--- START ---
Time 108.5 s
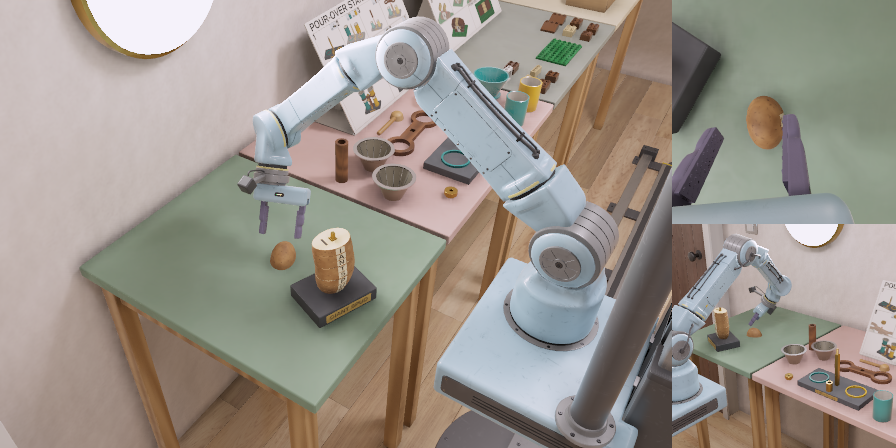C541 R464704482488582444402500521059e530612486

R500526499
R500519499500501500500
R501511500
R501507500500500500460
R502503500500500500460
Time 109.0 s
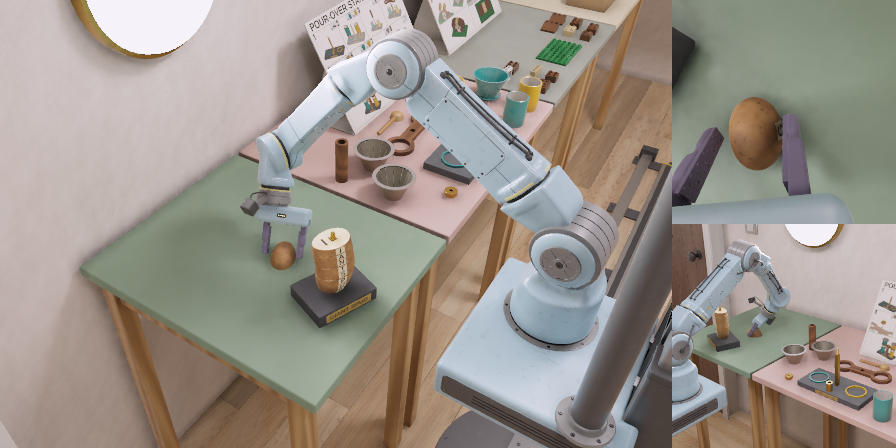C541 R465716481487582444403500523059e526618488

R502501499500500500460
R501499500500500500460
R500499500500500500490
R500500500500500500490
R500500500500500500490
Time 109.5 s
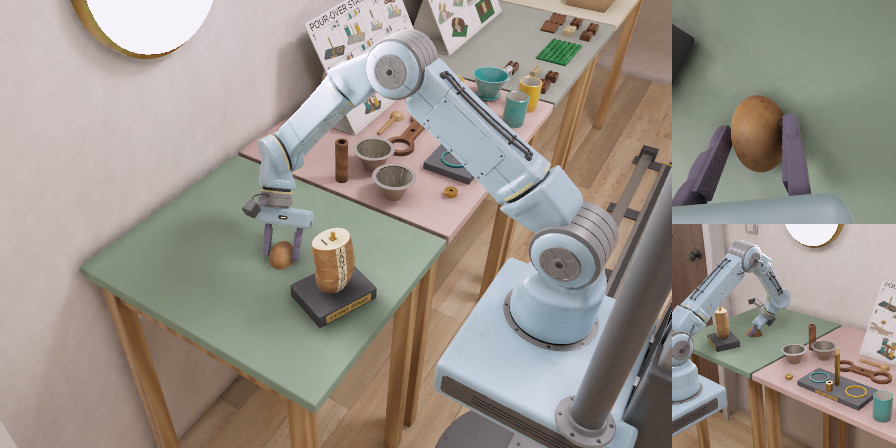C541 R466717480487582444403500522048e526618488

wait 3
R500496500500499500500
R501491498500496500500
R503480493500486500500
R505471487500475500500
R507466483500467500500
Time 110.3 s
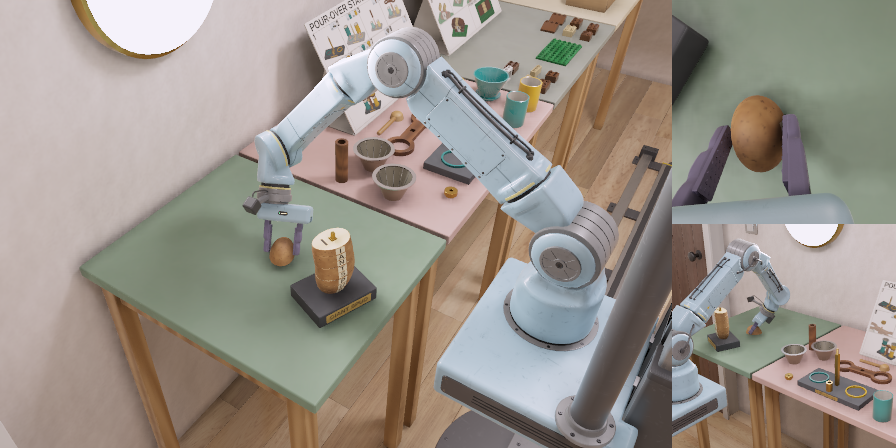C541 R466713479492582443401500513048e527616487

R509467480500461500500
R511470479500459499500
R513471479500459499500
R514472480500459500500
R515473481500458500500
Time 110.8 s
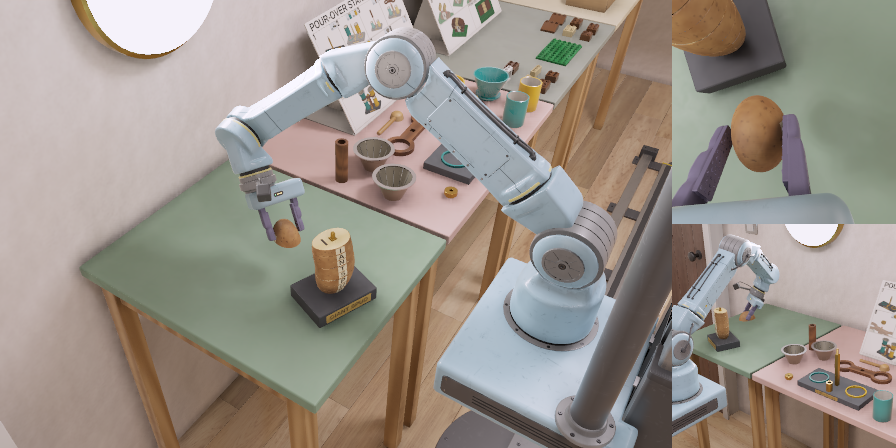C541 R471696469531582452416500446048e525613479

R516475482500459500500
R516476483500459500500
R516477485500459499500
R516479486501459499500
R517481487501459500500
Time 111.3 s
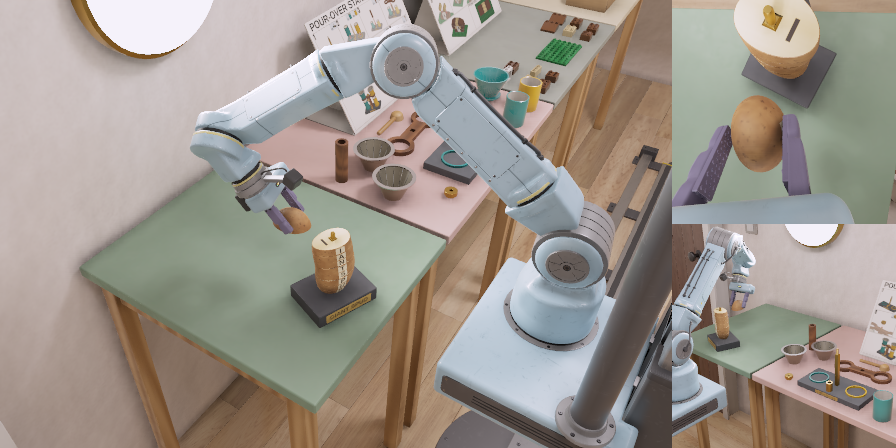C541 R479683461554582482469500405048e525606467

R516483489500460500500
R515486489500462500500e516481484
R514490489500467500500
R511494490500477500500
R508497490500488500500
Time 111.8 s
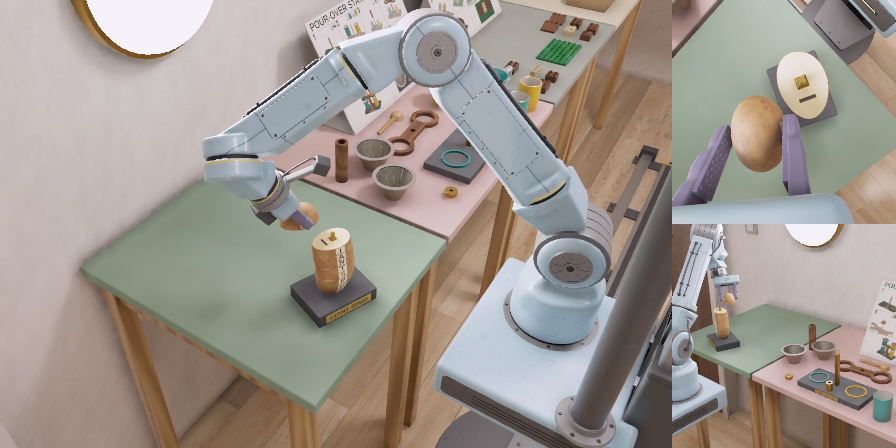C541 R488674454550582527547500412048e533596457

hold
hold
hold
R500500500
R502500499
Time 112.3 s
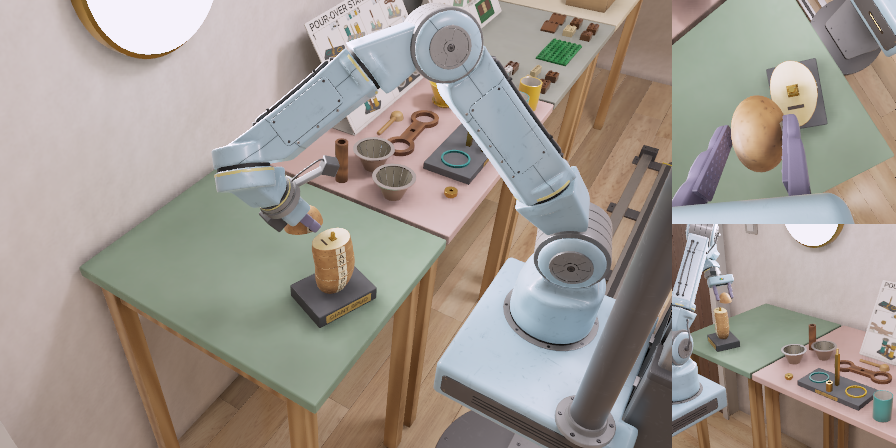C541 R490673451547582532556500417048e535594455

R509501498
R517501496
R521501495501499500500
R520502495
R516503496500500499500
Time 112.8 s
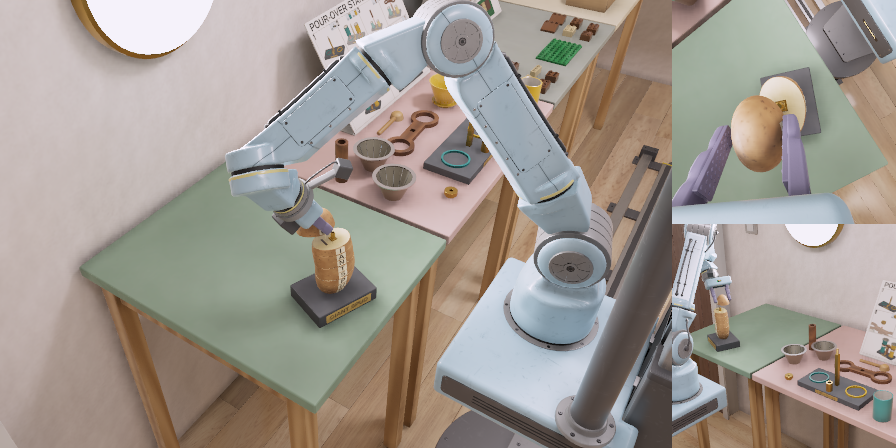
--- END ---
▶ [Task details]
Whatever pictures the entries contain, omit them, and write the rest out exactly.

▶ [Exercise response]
Time 108.5 s
C541 R464704482488582444402500521059e530612486

R500526499
R500519499500501500500
R501511500
R501507500500500500460
R502503500500500500460
Time 109.0 s
C541 R465716481487582444403500523059e526618488

R502501499500500500460
R501499500500500500460
R500499500500500500490
R500500500500500500490
R500500500500500500490
Time 109.5 s
C541 R466717480487582444403500522048e526618488

wait 3
R500496500500499500500
R501491498500496500500
R503480493500486500500
R505471487500475500500
R507466483500467500500
Time 110.3 s
C541 R466713479492582443401500513048e527616487

R509467480500461500500
R511470479500459499500
R513471479500459499500
R514472480500459500500
R515473481500458500500
Time 110.8 s
C541 R471696469531582452416500446048e525613479

R516475482500459500500
R516476483500459500500
R516477485500459499500
R516479486501459499500
R517481487501459500500
Time 111.3 s
C541 R479683461554582482469500405048e525606467

R516483489500460500500
R515486489500462500500e516481484
R514490489500467500500
R511494490500477500500
R508497490500488500500
Time 111.8 s
C541 R488674454550582527547500412048e533596457

hold
hold
hold
R500500500
R502500499
Time 112.3 s
C541 R490673451547582532556500417048e535594455

R509501498
R517501496
R521501495501499500500
R520502495
R516503496500500499500
Time 112.8 s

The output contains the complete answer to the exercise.